Сафрон встал и, перешагивая через сослуживцев, ушел в дом – спать. За его спиной сержанты зазвенели литровыми армейскими флягами.

С утра распогодилось, ветер унёс туман. Горный хребет стоял, опутанный только облаками. И далеко была видна чёрная вереница солдат, поднимающая к ледникам. В перевалах каждый камень отбрасывал тень, будто в японском саду, - и Кот представлял, как по весне эти каменные дороги наполняются бурлящей водой. Шли сноровисто и бодро. К обеду жара сменилась метелью и снежной пудрой под ногами. Тропа обледенела и стала скользкой. Инструктор приказал дальше идти в связках. Вереница растянулась. Всё чаще то один, то другой садились в снег и отпыхивались. Только низкорослые и поджарые Лис и Чайка шли впереди и не сбавляли темп.
- Эй, служивые, подъем! – ругался инструктор. - Вот, смотрите на своих сержантов, их, плюгавых, должно было уже ветром снести, а они идут себе впереди. Вы не мужики что ли?
Стало тяжело дышать, воздух будто пробуксовывал в лёгких и не насыщал. Тропа прижалась к горе, зубастый ледяной провал откусывал от неё всё больше и больше. Облака плавали где-то рядом и вниз смотреть не хотелось. Когда дошли до вершины, Сафрон не почувствовал вчерашней радости – только усталость и желание прямо тут лечь и уснуть. Над облаками не поднялись и солнца не увидели. Снежные осколки били в лицо.
- Поздравляю с первой вершиной! – у инструктора борода ощетинилась множеством крошечных сосулек.
На привале Лёнька с Чайкиным передавали друг другу Яшкину флягу. Сафрон подсел к ним.
- Будешь? – поднял руку с флягой  Яшка.
- Не пей, ты не сдюжишь, - ухмыльнулся Лис.
- Вы вчера разве всё не вылакали? – парировал Кот.
- Не, без бухла Чайкину в горы не подняться. Он высоты боится.

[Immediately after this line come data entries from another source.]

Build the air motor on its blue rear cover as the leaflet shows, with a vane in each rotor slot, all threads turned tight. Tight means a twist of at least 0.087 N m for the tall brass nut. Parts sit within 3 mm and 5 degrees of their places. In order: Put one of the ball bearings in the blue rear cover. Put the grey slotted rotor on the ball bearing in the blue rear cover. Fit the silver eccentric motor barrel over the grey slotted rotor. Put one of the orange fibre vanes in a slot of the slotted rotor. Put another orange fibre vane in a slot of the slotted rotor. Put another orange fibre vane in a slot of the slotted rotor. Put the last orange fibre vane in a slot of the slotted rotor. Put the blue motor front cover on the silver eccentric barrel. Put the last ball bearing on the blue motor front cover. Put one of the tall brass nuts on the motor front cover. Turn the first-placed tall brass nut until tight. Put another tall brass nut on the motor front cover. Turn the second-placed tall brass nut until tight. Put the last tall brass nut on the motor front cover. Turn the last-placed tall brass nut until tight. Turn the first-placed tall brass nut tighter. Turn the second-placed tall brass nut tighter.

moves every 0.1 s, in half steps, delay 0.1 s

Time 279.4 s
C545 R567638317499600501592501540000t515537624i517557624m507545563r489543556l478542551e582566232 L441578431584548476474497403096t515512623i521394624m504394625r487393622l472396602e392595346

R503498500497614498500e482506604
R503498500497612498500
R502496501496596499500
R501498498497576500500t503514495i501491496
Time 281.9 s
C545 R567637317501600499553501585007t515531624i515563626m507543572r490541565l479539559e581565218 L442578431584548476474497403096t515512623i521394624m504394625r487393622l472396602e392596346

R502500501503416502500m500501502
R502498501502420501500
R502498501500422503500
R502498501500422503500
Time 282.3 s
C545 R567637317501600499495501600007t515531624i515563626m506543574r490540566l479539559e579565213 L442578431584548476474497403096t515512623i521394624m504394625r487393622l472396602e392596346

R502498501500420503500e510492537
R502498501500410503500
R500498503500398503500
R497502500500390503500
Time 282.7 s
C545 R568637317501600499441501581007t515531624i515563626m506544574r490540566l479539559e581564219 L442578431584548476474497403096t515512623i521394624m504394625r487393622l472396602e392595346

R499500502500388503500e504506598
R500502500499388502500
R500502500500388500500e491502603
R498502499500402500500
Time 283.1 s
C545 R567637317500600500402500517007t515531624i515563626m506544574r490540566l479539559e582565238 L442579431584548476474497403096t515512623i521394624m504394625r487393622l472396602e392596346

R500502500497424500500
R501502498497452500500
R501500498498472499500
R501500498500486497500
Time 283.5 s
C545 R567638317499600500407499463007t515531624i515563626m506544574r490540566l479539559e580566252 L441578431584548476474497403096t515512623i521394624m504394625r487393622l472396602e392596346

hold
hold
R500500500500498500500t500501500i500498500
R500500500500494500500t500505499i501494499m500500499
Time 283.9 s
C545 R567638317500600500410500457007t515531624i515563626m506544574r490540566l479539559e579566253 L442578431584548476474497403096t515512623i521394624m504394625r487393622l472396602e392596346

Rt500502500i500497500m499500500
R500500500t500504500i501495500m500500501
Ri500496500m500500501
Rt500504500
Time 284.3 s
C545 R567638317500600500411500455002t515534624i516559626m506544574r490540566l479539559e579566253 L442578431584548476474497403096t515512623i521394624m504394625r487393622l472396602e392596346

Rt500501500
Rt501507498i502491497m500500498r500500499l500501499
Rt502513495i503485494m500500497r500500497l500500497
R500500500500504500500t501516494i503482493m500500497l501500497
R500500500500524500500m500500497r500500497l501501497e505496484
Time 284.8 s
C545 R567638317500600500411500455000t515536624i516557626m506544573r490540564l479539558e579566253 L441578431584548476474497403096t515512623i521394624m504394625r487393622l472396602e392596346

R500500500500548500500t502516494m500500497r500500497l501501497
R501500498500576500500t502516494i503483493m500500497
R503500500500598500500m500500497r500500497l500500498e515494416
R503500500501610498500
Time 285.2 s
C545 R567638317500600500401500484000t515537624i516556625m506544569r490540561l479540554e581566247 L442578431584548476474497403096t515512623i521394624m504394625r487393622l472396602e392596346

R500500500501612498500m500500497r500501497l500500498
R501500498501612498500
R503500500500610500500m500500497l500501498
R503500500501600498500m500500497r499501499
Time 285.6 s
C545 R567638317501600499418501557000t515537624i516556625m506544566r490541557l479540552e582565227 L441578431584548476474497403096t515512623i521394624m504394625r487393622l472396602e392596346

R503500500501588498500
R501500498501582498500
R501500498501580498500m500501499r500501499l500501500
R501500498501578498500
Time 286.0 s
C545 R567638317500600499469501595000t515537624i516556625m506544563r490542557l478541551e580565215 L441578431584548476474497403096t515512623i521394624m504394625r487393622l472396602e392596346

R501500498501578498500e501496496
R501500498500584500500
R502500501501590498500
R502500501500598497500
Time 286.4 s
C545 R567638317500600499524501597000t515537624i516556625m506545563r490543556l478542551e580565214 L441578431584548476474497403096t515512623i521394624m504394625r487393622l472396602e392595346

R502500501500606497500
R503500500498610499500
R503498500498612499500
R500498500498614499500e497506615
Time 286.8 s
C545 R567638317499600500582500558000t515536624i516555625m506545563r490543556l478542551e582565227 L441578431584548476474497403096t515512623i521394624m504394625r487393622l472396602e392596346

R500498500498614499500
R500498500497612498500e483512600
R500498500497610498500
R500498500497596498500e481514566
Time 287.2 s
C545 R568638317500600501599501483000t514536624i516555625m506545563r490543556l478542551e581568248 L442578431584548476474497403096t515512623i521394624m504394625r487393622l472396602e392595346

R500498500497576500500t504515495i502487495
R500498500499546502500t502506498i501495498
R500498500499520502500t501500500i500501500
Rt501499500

И Сафрон только сейчас заметил сведенные Яшкины скулы, почерневшие глаза и дерганые движения:
- А с парашютом он как?
- Как… Выталкиваем.
Льдышка обиды на Чайку начала таять. На этого испуганного мальчишку смелому Коту обижаться было смешно:
- А чего ж тогда в горы ходит?
- Со мной, - Лёнька широко распахнул руки и подошел к самому обрыву. – Красота здесь. И вечность!
- Ладно, дай хлебнуть, - Сафрон взял у Яшки флягу и плеснул в рот что-то жгучее, вспомнилось, что водку надо пить залпом. И он глотнул ещё. И ещё.
Дыхание забило – не вздохнуть, разрывало изнутри. Кот закашлялся.
- Что там у вас? – забеспокоился инструктор.
- Горная болезнь. Сейчас пройдет, - подскочил к Жеке Лис. – Дурак, это ж шило. Хоть бы спросил. Много он навернул?
- Прилично, - поболтал флягой Чайка.
Жеке стало смешно – вот жмоты.
Потом вспомнил про фотографии и защелкал телефоном. Героических кадров на вершине не получилось – в кадр лепились какие-то краснорожие дрожащие обезьяны  посреди грязноватых скал и ледяной метели. На спуске Кот забегал вперед и пробовал снимать связки, его ловили и пристёгивали к Яшке с Лисом. Он матерился на инструктора и на сержантов, пел песню про ледоруб. Не замечал, как крепко и бережно держит его Яшка, позабывший про свой страх высоты.
Как только спустились обратно в летнюю жару, Жека осел на горячие камни и больше не встал. Сознание совсем спуталось и выключилось. Последнее, что обрывочно запомнилось, как его грузили в «Урал» и как в дороге он разговаривал с кем-то по телефону, наверно, с Леночкой. Кажется, она плакала.